David is currently back in Mfuwe. In September he returns for his final year. Not one to sit on his hands, David has crafted a role for himself in the Valley. A crucial role. He is volunteering in our Kakumbi clinic. He doesn’t believe in accepting the status quo. David is not passive in accepting the shortcomings of our Zambian healthcare system. Aggressive is too strong a word. Determined, resourceful and dogged. All words that reflect his tireless efforts to improve the lot of his gene pool. He has become a sickle cell champion.
David meets all our new sickle cell patients. And the old ones. He talks from experience. He shares his journey. But he stays positive. A role model for younger sufferers. Some of them are socially isolated. And have no knowledge of others who share the disease. He joins us at our under 5 clinics. Whilst all the mothers and children are waiting for weights and jabs, he captures their minds. This is his opportunity to normalise sickle cell disease. What is sickle cell disease? What should mums look out for? Every clinic will have at least 1 undiagnosed child. We have no screening program here. In some tree clinics we see over 140 children. Two undiagnosed children lurk in those clinics. David destigmatises the disease. The mothers are receptive. Lots of questions. Chatter and laughter. I pick up a new sickle cell patient whilst working under the tree. David is on hand to speak to the Mum. He tells her why she must go to Kamoto Hospital to get the diagnosis. She is persuaded to spend 16 Kwacha for the return journey. Eighty pence well spent, but with no source of income she needs to know why.
David’s frustration is that there is such good treatment out there. Life-saving treatment. Life-prolonging treatment. Life-changing treatment. But without a screening programme we all have to be vigilant.
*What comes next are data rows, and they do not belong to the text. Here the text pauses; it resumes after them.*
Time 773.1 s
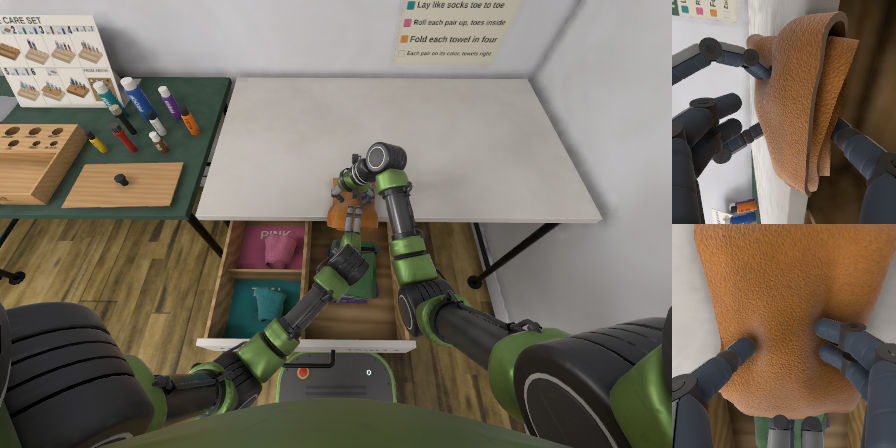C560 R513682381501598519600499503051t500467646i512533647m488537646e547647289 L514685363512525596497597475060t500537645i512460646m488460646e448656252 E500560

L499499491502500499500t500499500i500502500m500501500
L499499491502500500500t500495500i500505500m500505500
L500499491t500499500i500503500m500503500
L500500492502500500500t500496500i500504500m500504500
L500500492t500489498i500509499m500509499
Despite sickle cell being 10 times more common than in the UK the genetic test is too expensive here for a screening program. Staff know too little about sickle cell disease. And vital drugs remain out of reach. Only one hospital in Zambia is able to do the genetic test. A private service. At a cost.
So, for now, we rely on our sickle cell champion. We refer our patients to David. We support him with his project. And we look forward to him qualifying and bringing all his enthusiasm and knowledge back to the Valley. Future generations will benefit from his experience and determination. It takes a champion to support a warrior.
So Sickle cell was in the news here are as the blood service are doing better screening off specific blood subtypes to insure a transfusion is a better match for the patient minimizing potential for reactions, long way off from what your patients will receive, but ultimately hopefully learning our healthcare systems gets transferred.
Fascinating. is it still thought that heterozygosity for sickle is protective against severe malaria? This teaching harks back to med school or early paediatrics so by now may be completely wrong.
How could people support folk like David? Individuals who don’t change the world but make real differences to people in their world?
Great blog as ever… what about “Spotty Mc spot face “ for the leopardess? 😎
Fascinating reading about sickle cell - thankyou. When I was in Gambia I met a mother whose 13 year old son had sickle cell. She had received a donation from another tourist to fund his treatment but she could not afford to send him to school, could I help ? I funded him through school for the next three years - the princely sum of £75 per year, including his uniform and books !
Keep the blogs coming and, oh by the way, I name the leopard 'Thunder Thighs'.
Nature’s roll of the dice is often cruel. I wonder how much Mum’s smoking & bottle feeding further contributed to mine.